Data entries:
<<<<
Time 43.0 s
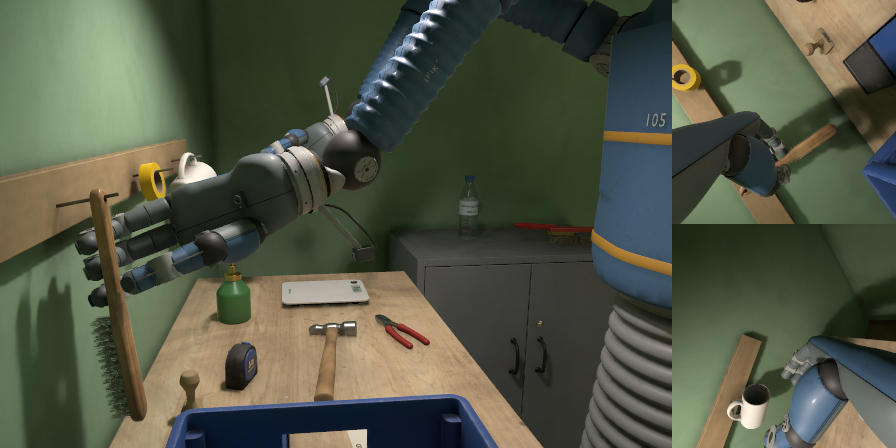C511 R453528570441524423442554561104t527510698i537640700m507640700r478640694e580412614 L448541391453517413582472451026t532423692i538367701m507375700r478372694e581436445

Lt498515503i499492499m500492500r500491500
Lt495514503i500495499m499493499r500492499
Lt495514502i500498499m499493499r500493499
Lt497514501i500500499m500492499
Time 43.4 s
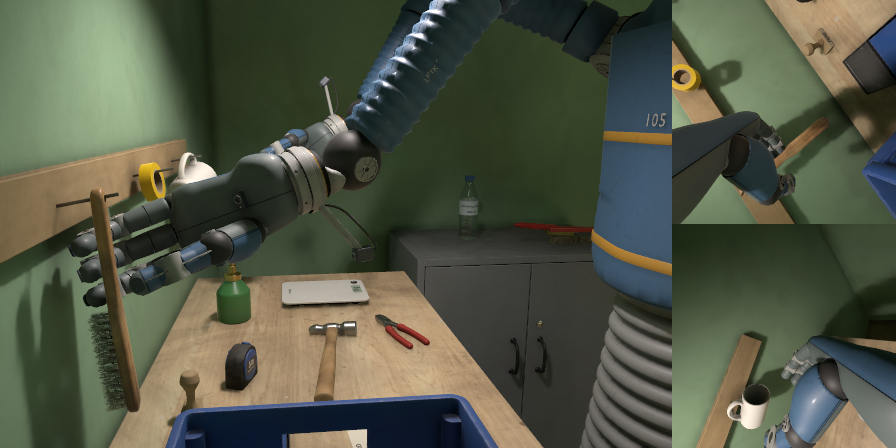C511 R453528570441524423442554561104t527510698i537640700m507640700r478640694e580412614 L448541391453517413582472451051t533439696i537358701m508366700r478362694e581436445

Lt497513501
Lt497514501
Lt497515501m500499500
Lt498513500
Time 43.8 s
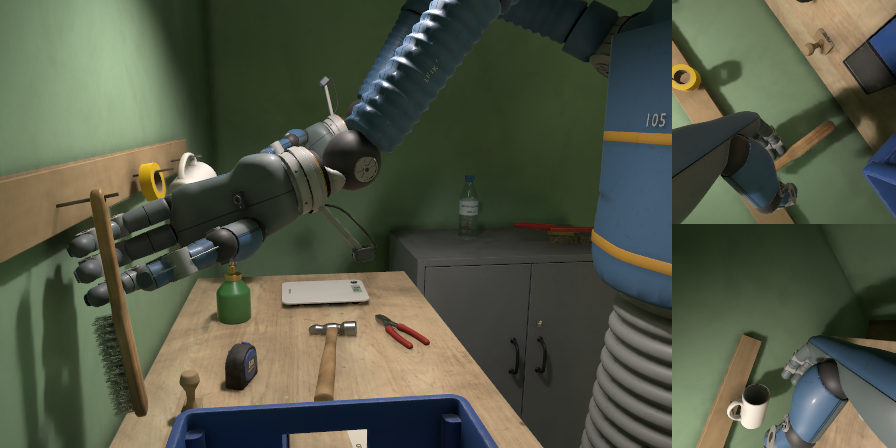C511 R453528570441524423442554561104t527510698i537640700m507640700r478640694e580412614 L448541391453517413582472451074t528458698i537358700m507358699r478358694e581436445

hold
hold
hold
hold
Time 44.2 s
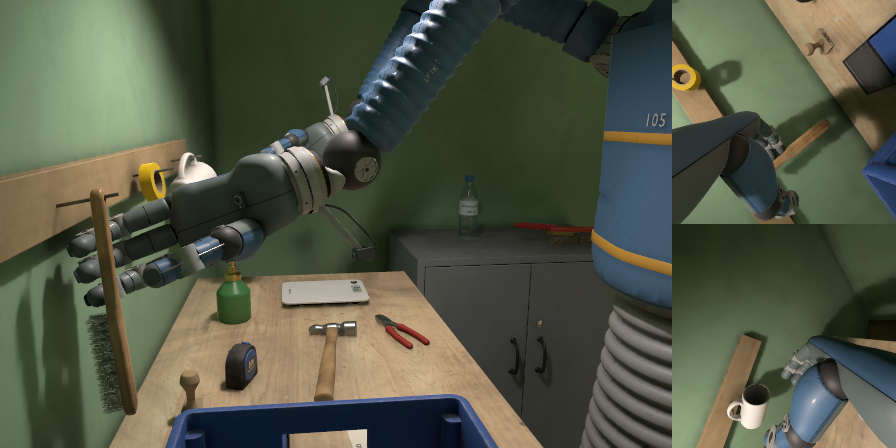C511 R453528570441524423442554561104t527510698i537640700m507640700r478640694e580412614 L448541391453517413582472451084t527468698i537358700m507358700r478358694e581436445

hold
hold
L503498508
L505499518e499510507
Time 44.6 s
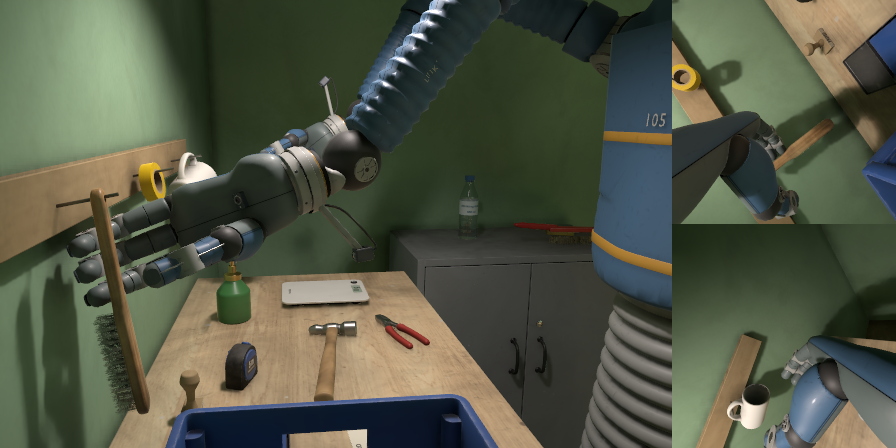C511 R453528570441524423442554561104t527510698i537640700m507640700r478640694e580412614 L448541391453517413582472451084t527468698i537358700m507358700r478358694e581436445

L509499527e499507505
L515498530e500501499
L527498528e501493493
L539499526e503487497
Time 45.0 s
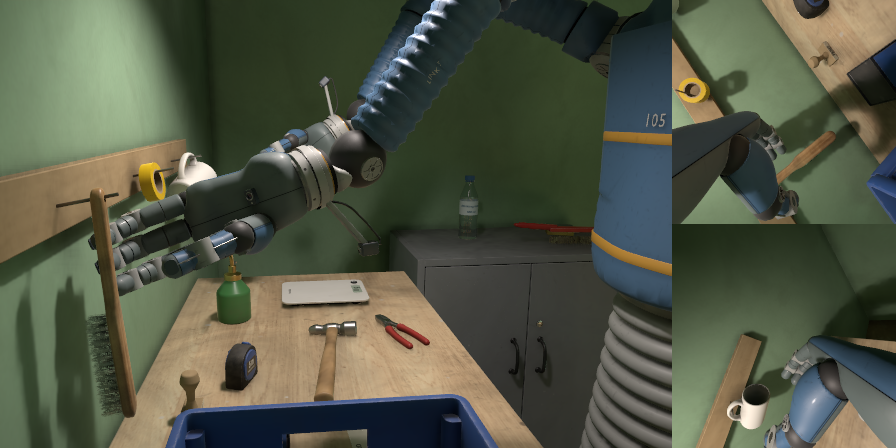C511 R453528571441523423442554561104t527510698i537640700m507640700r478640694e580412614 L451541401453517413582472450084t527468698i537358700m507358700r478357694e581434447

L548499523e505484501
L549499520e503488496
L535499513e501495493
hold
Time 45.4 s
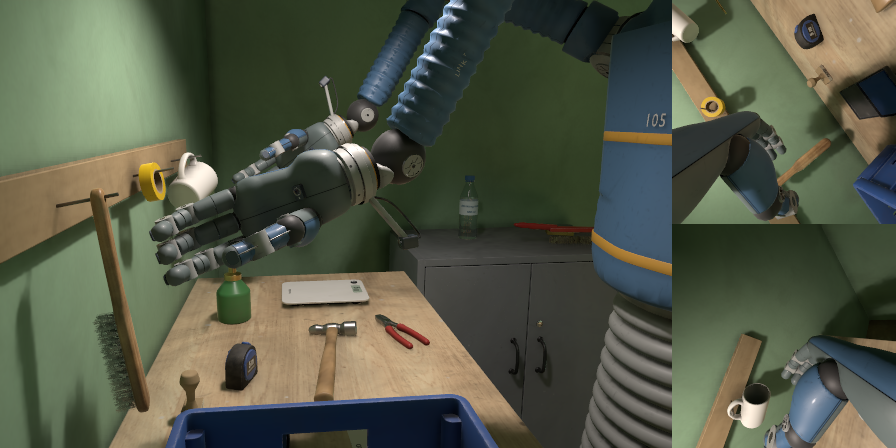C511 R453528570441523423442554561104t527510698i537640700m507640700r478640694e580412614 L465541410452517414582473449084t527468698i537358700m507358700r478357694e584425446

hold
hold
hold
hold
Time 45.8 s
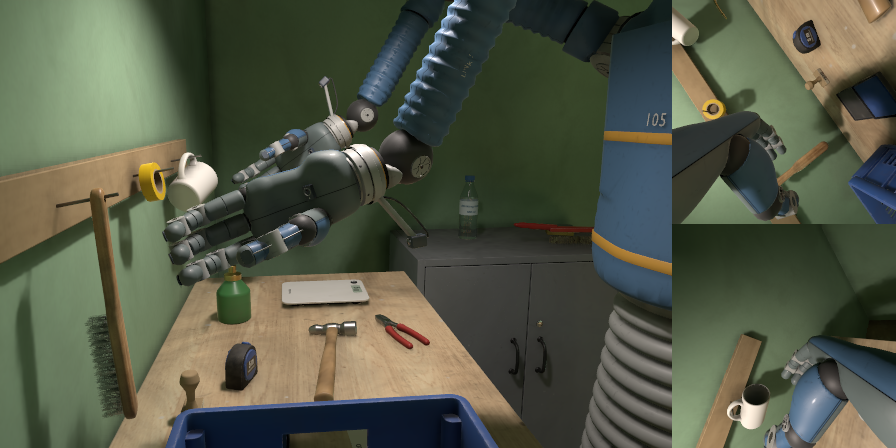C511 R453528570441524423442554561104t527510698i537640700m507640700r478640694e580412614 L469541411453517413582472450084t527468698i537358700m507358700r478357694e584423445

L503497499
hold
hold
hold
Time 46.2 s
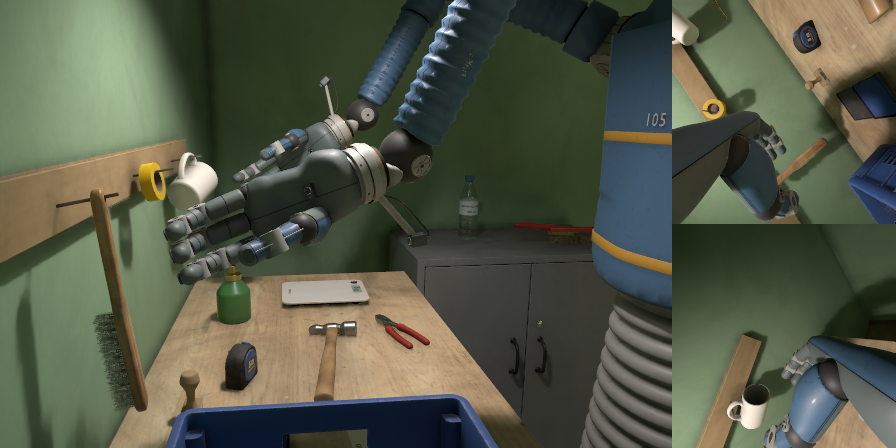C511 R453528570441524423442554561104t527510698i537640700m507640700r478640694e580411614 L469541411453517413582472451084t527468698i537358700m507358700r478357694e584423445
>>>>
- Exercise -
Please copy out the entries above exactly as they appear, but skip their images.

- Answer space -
Time 43.0 s
C511 R453528570441524423442554561104t527510698i537640700m507640700r478640694e580412614 L448541391453517413582472451026t532423692i538367701m507375700r478372694e581436445

Lt498515503i499492499m500492500r500491500
Lt495514503i500495499m499493499r500492499
Lt495514502i500498499m499493499r500493499
Lt497514501i500500499m500492499
Time 43.4 s
C511 R453528570441524423442554561104t527510698i537640700m507640700r478640694e580412614 L448541391453517413582472451051t533439696i537358701m508366700r478362694e581436445

Lt497513501
Lt497514501
Lt497515501m500499500
Lt498513500
Time 43.8 s
C511 R453528570441524423442554561104t527510698i537640700m507640700r478640694e580412614 L448541391453517413582472451074t528458698i537358700m507358699r478358694e581436445

hold
hold
hold
hold
Time 44.2 s
C511 R453528570441524423442554561104t527510698i537640700m507640700r478640694e580412614 L448541391453517413582472451084t527468698i537358700m507358700r478358694e581436445

hold
hold
L503498508
L505499518e499510507
Time 44.6 s
C511 R453528570441524423442554561104t527510698i537640700m507640700r478640694e580412614 L448541391453517413582472451084t527468698i537358700m507358700r478358694e581436445

L509499527e499507505
L515498530e500501499
L527498528e501493493
L539499526e503487497
Time 45.0 s
C511 R453528571441523423442554561104t527510698i537640700m507640700r478640694e580412614 L451541401453517413582472450084t527468698i537358700m507358700r478357694e581434447

L548499523e505484501
L549499520e503488496
L535499513e501495493
hold
Time 45.4 s
C511 R453528570441523423442554561104t527510698i537640700m507640700r478640694e580412614 L465541410452517414582473449084t527468698i537358700m507358700r478357694e584425446

hold
hold
hold
hold
Time 45.8 s
C511 R453528570441524423442554561104t527510698i537640700m507640700r478640694e580412614 L469541411453517413582472450084t527468698i537358700m507358700r478357694e584423445

L503497499
hold
hold
hold
Time 46.2 s
C511 R453528570441524423442554561104t527510698i537640700m507640700r478640694e580411614 L469541411453517413582472451084t527468698i537358700m507358700r478357694e584423445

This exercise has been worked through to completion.